General and Administrative Expenses, Net. These expenses increased $3.0 million or 8%, compared to the level of such expenses for the year ended December 31, 2014, due to higher legal and professional fees and lower capitalized costs, partially offset by lower salaries and burdens, lower temporary labor and lower stock compensation . For the years ended December 31, 2015 and 2014, our capitalized general and administrative costs totaled $12.7 million and $26.3 million, respectively. Our net general and administrative expenses per Boe produced were $3.63 and $3.20 for the years ended December 31, 2015 and 2014, respectively. The supervision fees recorded as a reduction to general and administrative expenses were $9.2 million and $12.7 million for the years ended December 31, 2015 and 2014, respectively.

Severance and Other Taxes. These expenses decreased $19.9 million, or 54%, from the year ended December 31, 2014. Severance and other taxes, as a percentage of oil and gas sales, were approximately 6.9% and 6.8% for the years ended December 31, 2015 and 2014, respectively.
 
Interest. Our gross interest cost for the year ended December 31, 2015 was $80.8 million, of which $4.9 million was capitalized. Our gross interest cost for the year ended December 31, 2014 was $78.2 million, of which $5.0 million was capitalized. The increase in interest came from increased credit facility borrowings during 2015.
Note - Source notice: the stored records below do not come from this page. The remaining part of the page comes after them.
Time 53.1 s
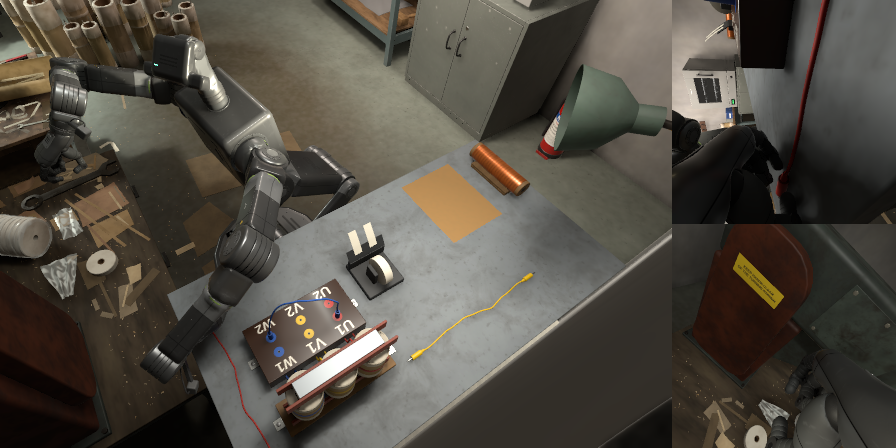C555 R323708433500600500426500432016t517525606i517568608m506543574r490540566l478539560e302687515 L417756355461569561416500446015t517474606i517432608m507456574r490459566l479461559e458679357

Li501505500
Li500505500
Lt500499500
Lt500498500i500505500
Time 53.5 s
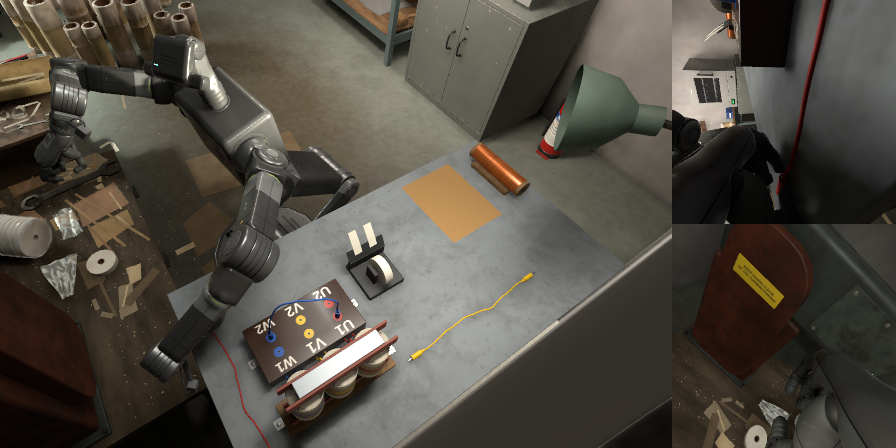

Write-down of oil and gas properties. Due to the effects of pricing, timing of projects, changes in our reserves product mix, and our bankruptcy filing as discussed in Note 1A, in 2015 we reported non-cash write-downs on a before-tax basis of $1.6 billion ($1.5 billion after tax). In 2014 we reported non-cash write-downs on a before-tax basis of $445.4 million ($287.3 million after tax), for our oil and natural gas properties.
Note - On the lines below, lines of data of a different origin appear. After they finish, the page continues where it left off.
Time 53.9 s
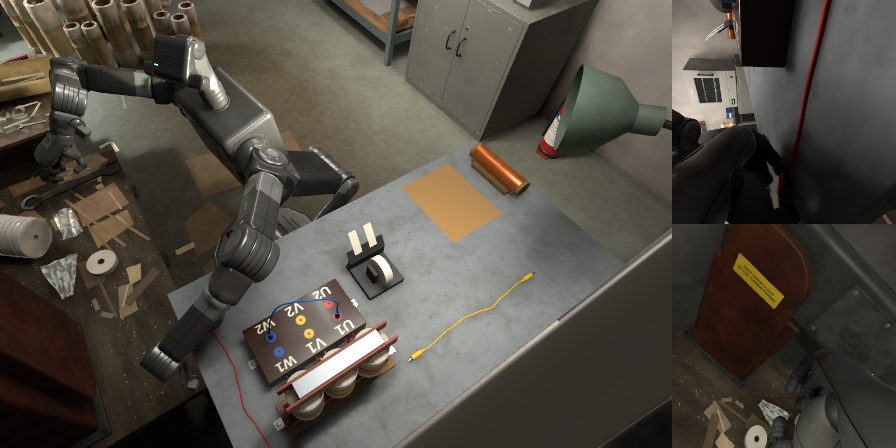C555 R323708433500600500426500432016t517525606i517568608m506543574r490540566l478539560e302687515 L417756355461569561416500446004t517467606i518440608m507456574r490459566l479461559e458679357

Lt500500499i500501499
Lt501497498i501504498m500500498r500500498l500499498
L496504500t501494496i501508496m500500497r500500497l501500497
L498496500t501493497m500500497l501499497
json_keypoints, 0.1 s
Reorganization Items. Incurred $6.6 million expense for the year ended December 31, 2015 due to the write-off of debt issuance costs, premiums and discounts associated with our senior notes as a result of our bankruptcy filing.

Income Taxes. Our effective income tax rate was 4.6% for the year ended December 31, 2015. For the year ended December 31, 2014 the rate was 34.6%. These were below the U.S. Federal statutory rate due to valuation allowances offsetting tax benefits of recorded losses.
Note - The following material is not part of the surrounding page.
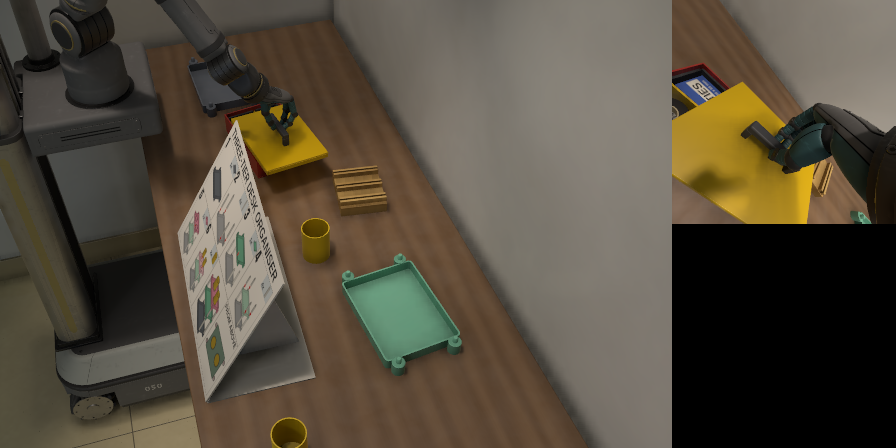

Critical Accounting Policies and New Accounting Pronouncements

Fresh start Accounting. Upon emergence from bankruptcy, we adopted fresh start accounting, which resulted in the Company becoming a new entity for financial reporting purposes. Upon adoption of fresh start accounting, our assets and liabilities were recorded at their fair values as of the Effective Date. The Effective Date fair values of our assets and liabilities differed materially from the recorded values of our assets and liabilities as reflected in our historical consolidated balance sheets. The effects of the Reorganization Plan and the application of fresh start accounting were implemented as of April 22, 2016 and the related adjustments thereto were recorded in our consolidated statement of operations as reorganization items for the period of January 1, 2016 through April 22, 2016.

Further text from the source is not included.